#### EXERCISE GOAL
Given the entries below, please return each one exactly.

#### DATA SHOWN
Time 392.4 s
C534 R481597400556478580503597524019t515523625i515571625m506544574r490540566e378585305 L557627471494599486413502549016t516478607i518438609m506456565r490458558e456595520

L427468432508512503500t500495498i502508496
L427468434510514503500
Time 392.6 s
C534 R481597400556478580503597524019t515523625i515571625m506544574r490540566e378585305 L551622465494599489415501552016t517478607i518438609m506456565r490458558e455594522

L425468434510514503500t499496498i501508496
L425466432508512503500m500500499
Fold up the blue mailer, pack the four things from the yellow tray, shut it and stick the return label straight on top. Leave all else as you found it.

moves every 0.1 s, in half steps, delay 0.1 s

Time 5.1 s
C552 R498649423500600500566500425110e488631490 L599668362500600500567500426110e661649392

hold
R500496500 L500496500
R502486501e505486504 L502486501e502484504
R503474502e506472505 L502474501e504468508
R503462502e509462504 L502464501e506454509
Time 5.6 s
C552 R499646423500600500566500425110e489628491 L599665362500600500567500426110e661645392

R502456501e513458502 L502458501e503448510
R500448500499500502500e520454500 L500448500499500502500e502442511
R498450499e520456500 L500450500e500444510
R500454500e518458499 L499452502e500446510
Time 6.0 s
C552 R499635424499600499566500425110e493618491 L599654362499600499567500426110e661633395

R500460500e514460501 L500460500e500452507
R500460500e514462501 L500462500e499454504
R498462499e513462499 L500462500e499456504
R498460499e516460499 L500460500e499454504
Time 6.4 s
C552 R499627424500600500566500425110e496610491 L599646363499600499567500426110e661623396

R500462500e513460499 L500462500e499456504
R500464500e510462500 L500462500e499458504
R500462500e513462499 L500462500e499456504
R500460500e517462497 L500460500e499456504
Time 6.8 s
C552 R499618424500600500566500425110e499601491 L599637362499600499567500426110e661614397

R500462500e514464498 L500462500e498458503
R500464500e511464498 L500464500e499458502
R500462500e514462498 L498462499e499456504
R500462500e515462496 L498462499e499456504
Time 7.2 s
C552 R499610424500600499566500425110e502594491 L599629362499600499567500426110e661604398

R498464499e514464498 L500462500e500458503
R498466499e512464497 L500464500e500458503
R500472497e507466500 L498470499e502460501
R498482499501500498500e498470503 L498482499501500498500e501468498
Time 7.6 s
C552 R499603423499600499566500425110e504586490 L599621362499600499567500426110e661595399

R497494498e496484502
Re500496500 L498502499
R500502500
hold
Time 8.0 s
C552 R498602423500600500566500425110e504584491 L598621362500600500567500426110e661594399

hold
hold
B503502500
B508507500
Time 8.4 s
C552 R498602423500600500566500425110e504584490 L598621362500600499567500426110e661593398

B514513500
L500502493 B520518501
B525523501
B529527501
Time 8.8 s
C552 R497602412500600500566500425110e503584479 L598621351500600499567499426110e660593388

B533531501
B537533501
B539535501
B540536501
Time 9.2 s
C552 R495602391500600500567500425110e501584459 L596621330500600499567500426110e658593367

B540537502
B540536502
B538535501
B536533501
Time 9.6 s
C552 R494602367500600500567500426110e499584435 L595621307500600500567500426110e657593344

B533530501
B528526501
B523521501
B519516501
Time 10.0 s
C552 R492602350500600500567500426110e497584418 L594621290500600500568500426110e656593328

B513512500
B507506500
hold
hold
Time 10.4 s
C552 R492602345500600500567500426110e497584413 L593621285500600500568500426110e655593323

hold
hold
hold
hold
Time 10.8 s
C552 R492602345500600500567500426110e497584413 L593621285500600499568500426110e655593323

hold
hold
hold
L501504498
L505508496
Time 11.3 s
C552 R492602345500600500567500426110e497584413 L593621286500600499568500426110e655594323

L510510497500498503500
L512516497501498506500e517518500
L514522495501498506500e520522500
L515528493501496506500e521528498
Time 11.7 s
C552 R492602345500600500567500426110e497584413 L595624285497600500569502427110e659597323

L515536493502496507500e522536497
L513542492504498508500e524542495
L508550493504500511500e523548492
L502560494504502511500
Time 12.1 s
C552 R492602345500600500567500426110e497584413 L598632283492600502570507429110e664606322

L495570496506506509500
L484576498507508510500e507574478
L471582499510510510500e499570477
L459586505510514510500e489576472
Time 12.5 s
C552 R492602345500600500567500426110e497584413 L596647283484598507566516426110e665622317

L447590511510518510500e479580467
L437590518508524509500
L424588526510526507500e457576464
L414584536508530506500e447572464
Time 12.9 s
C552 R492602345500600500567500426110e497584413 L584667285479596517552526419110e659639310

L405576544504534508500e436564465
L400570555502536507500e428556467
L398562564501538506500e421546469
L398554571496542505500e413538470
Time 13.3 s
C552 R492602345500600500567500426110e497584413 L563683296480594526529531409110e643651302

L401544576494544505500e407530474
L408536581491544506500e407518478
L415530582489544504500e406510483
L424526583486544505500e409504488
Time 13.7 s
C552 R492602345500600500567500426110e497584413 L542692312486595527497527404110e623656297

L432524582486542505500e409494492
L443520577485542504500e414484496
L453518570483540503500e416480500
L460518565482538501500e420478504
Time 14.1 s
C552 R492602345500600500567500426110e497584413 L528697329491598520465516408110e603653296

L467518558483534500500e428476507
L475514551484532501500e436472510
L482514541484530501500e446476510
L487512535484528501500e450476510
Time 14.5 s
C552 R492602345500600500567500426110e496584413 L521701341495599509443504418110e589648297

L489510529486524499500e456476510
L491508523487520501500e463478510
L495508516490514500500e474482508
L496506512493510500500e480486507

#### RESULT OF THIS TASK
Time 392.4 s
C534 R481597400556478580503597524019t515523625i515571625m506544574r490540566e378585305 L557627471494599486413502549016t516478607i518438609m506456565r490458558e456595520

L427468432508512503500t500495498i502508496
L427468434510514503500
Time 392.6 s
C534 R481597400556478580503597524019t515523625i515571625m506544574r490540566e378585305 L551622465494599489415501552016t517478607i518438609m506456565r490458558e455594522

L425468434510514503500t499496498i501508496
L425466432508512503500m500500499
Fold up the blue mailer, pack the four things from the yellow tray, shut it and stick the return label straight on top. Leave all else as you found it.

moves every 0.1 s, in half steps, delay 0.1 s

Time 5.1 s
C552 R498649423500600500566500425110e488631490 L599668362500600500567500426110e661649392

hold
R500496500 L500496500
R502486501e505486504 L502486501e502484504
R503474502e506472505 L502474501e504468508
R503462502e509462504 L502464501e506454509
Time 5.6 s
C552 R499646423500600500566500425110e489628491 L599665362500600500567500426110e661645392

R502456501e513458502 L502458501e503448510
R500448500499500502500e520454500 L500448500499500502500e502442511
R498450499e520456500 L500450500e500444510
R500454500e518458499 L499452502e500446510
Time 6.0 s
C552 R499635424499600499566500425110e493618491 L599654362499600499567500426110e661633395

R500460500e514460501 L500460500e500452507
R500460500e514462501 L500462500e499454504
R498462499e513462499 L500462500e499456504
R498460499e516460499 L500460500e499454504
Time 6.4 s
C552 R499627424500600500566500425110e496610491 L599646363499600499567500426110e661623396

R500462500e513460499 L500462500e499456504
R500464500e510462500 L500462500e499458504
R500462500e513462499 L500462500e499456504
R500460500e517462497 L500460500e499456504
Time 6.8 s
C552 R499618424500600500566500425110e499601491 L599637362499600499567500426110e661614397

R500462500e514464498 L500462500e498458503
R500464500e511464498 L500464500e499458502
R500462500e514462498 L498462499e499456504
R500462500e515462496 L498462499e499456504
Time 7.2 s
C552 R499610424500600499566500425110e502594491 L599629362499600499567500426110e661604398

R498464499e514464498 L500462500e500458503
R498466499e512464497 L500464500e500458503
R500472497e507466500 L498470499e502460501
R498482499501500498500e498470503 L498482499501500498500e501468498
Time 7.6 s
C552 R499603423499600499566500425110e504586490 L599621362499600499567500426110e661595399

R497494498e496484502
Re500496500 L498502499
R500502500
hold
Time 8.0 s
C552 R498602423500600500566500425110e504584491 L598621362500600500567500426110e661594399

hold
hold
B503502500
B508507500
Time 8.4 s
C552 R498602423500600500566500425110e504584490 L598621362500600499567500426110e661593398

B514513500
L500502493 B520518501
B525523501
B529527501
Time 8.8 s
C552 R497602412500600500566500425110e503584479 L598621351500600499567499426110e660593388

B533531501
B537533501
B539535501
B540536501
Time 9.2 s
C552 R495602391500600500567500425110e501584459 L596621330500600499567500426110e658593367

B540537502
B540536502
B538535501
B536533501
Time 9.6 s
C552 R494602367500600500567500426110e499584435 L595621307500600500567500426110e657593344

B533530501
B528526501
B523521501
B519516501
Time 10.0 s
C552 R492602350500600500567500426110e497584418 L594621290500600500568500426110e656593328

B513512500
B507506500
hold
hold
Time 10.4 s
C552 R492602345500600500567500426110e497584413 L593621285500600500568500426110e655593323

hold
hold
hold
hold
Time 10.8 s
C552 R492602345500600500567500426110e497584413 L593621285500600499568500426110e655593323

hold
hold
hold
L501504498
L505508496
Time 11.3 s
C552 R492602345500600500567500426110e497584413 L593621286500600499568500426110e655594323

L510510497500498503500
L512516497501498506500e517518500
L514522495501498506500e520522500
L515528493501496506500e521528498
Time 11.7 s
C552 R492602345500600500567500426110e497584413 L595624285497600500569502427110e659597323

L515536493502496507500e522536497
L513542492504498508500e524542495
L508550493504500511500e523548492
L502560494504502511500
Time 12.1 s
C552 R492602345500600500567500426110e497584413 L598632283492600502570507429110e664606322

L495570496506506509500
L484576498507508510500e507574478
L471582499510510510500e499570477
L459586505510514510500e489576472
Time 12.5 s
C552 R492602345500600500567500426110e497584413 L596647283484598507566516426110e665622317

L447590511510518510500e479580467
L437590518508524509500
L424588526510526507500e457576464
L414584536508530506500e447572464
Time 12.9 s
C552 R492602345500600500567500426110e497584413 L584667285479596517552526419110e659639310

L405576544504534508500e436564465
L400570555502536507500e428556467
L398562564501538506500e421546469
L398554571496542505500e413538470
Time 13.3 s
C552 R492602345500600500567500426110e497584413 L563683296480594526529531409110e643651302

L401544576494544505500e407530474
L408536581491544506500e407518478
L415530582489544504500e406510483
L424526583486544505500e409504488
Time 13.7 s
C552 R492602345500600500567500426110e497584413 L542692312486595527497527404110e623656297

L432524582486542505500e409494492
L443520577485542504500e414484496
L453518570483540503500e416480500
L460518565482538501500e420478504
Time 14.1 s
C552 R492602345500600500567500426110e497584413 L528697329491598520465516408110e603653296

L467518558483534500500e428476507
L475514551484532501500e436472510
L482514541484530501500e446476510
L487512535484528501500e450476510
Time 14.5 s
C552 R492602345500600500567500426110e496584413 L521701341495599509443504418110e589648297

L489510529486524499500e456476510
L491508523487520501500e463478510
L495508516490514500500e474482508
L496506512493510500500e480486507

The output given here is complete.